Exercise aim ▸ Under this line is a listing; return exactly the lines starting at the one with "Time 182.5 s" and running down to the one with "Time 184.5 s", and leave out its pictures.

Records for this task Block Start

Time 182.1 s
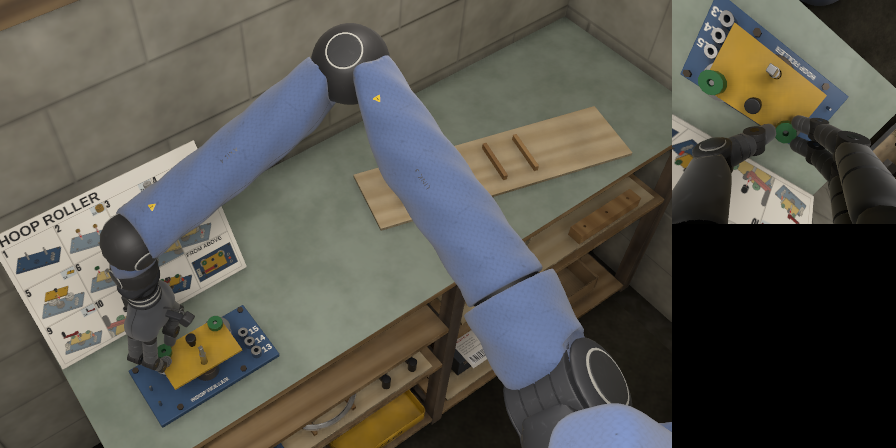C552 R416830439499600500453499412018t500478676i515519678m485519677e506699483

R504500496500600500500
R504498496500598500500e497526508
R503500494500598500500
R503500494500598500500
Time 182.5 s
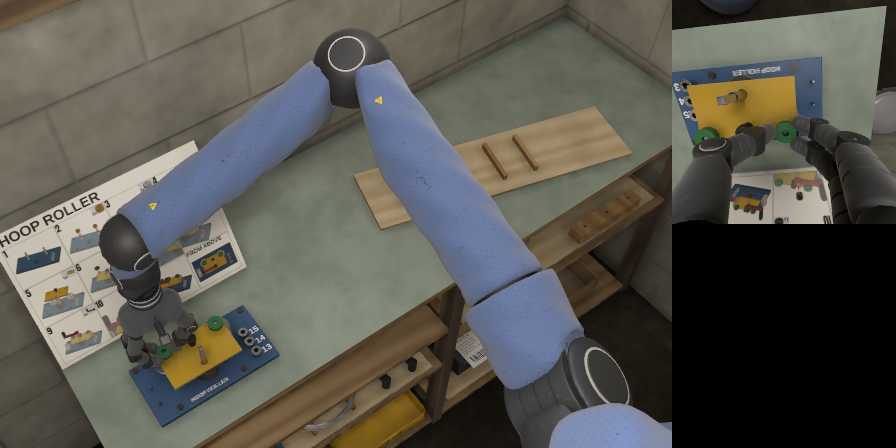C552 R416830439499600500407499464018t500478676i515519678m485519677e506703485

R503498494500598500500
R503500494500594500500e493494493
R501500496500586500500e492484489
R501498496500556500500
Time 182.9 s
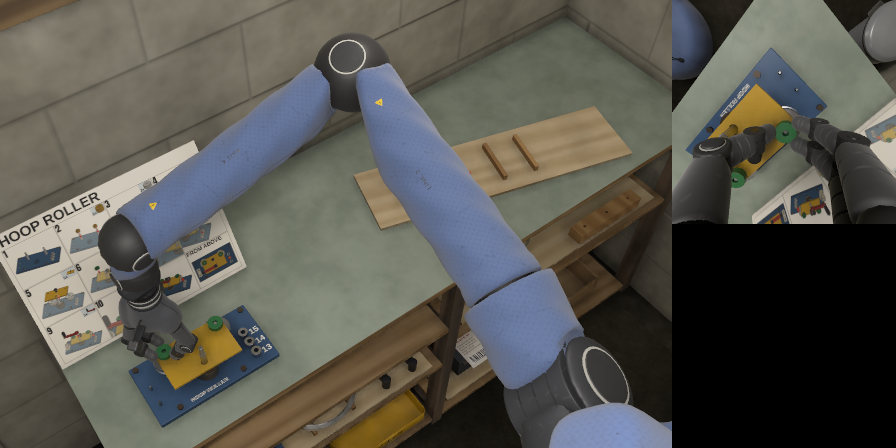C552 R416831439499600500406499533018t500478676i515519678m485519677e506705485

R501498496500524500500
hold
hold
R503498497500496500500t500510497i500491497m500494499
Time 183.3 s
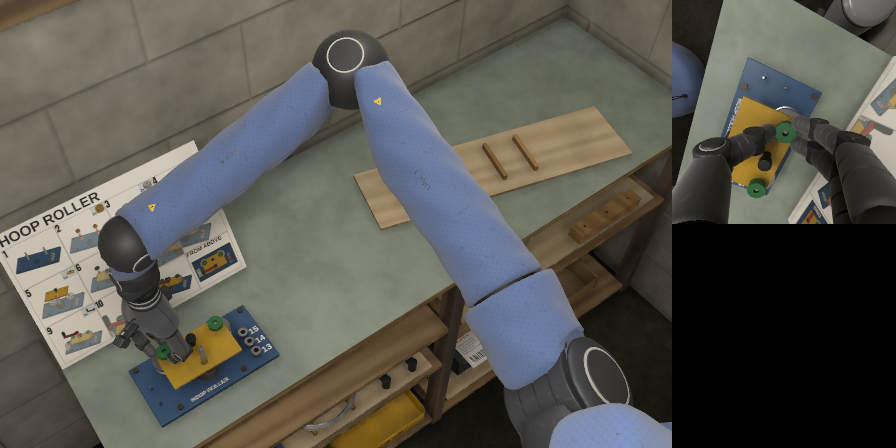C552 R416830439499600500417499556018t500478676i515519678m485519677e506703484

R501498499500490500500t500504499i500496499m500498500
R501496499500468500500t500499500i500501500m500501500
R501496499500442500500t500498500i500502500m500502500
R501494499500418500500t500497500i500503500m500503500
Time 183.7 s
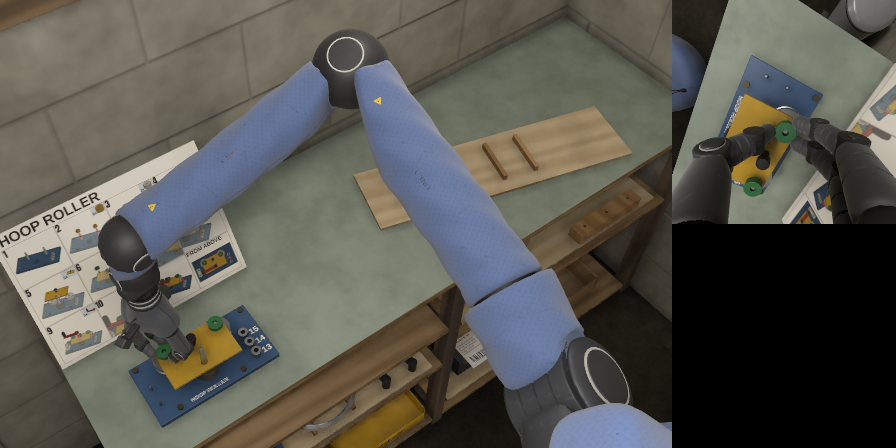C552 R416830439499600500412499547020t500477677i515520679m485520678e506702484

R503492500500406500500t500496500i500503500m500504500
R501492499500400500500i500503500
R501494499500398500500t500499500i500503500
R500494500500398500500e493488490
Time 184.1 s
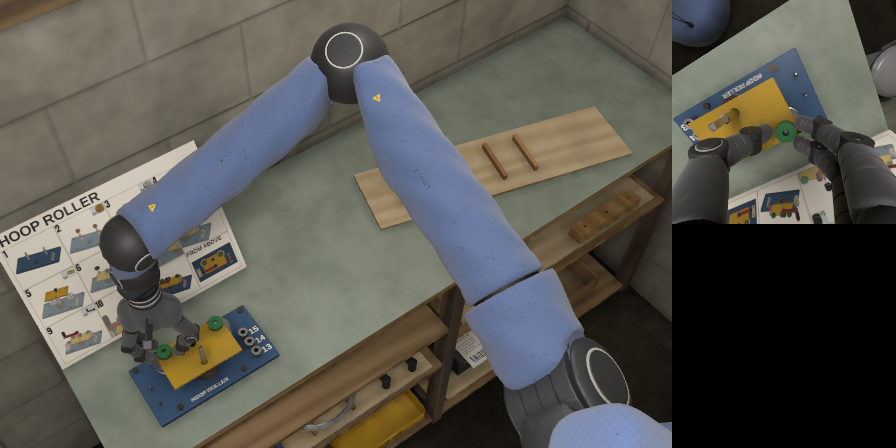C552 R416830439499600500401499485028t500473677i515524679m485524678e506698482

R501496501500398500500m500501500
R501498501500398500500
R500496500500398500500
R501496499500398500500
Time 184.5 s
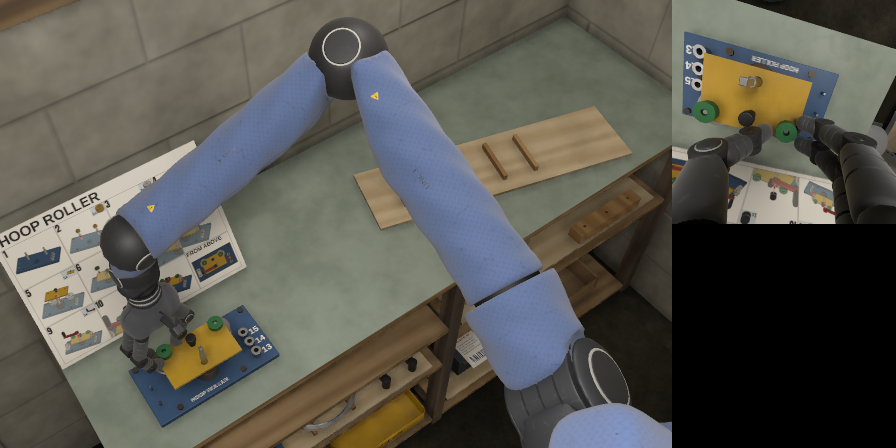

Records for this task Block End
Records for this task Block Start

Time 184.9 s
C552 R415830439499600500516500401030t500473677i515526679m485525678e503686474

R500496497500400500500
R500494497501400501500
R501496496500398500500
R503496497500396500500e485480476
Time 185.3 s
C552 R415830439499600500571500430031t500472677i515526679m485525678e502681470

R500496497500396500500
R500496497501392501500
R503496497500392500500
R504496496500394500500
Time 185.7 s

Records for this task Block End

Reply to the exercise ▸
Time 182.5 s
C552 R416830439499600500407499464018t500478676i515519678m485519677e506703485

R503498494500598500500
R503500494500594500500e493494493
R501500496500586500500e492484489
R501498496500556500500
Time 182.9 s
C552 R416831439499600500406499533018t500478676i515519678m485519677e506705485

R501498496500524500500
hold
hold
R503498497500496500500t500510497i500491497m500494499
Time 183.3 s
C552 R416830439499600500417499556018t500478676i515519678m485519677e506703484

R501498499500490500500t500504499i500496499m500498500
R501496499500468500500t500499500i500501500m500501500
R501496499500442500500t500498500i500502500m500502500
R501494499500418500500t500497500i500503500m500503500
Time 183.7 s
C552 R416830439499600500412499547020t500477677i515520679m485520678e506702484

R503492500500406500500t500496500i500503500m500504500
R501492499500400500500i500503500
R501494499500398500500t500499500i500503500
R500494500500398500500e493488490
Time 184.1 s
C552 R416830439499600500401499485028t500473677i515524679m485524678e506698482

R501496501500398500500m500501500
R501498501500398500500
R500496500500398500500
R501496499500398500500
Time 184.5 s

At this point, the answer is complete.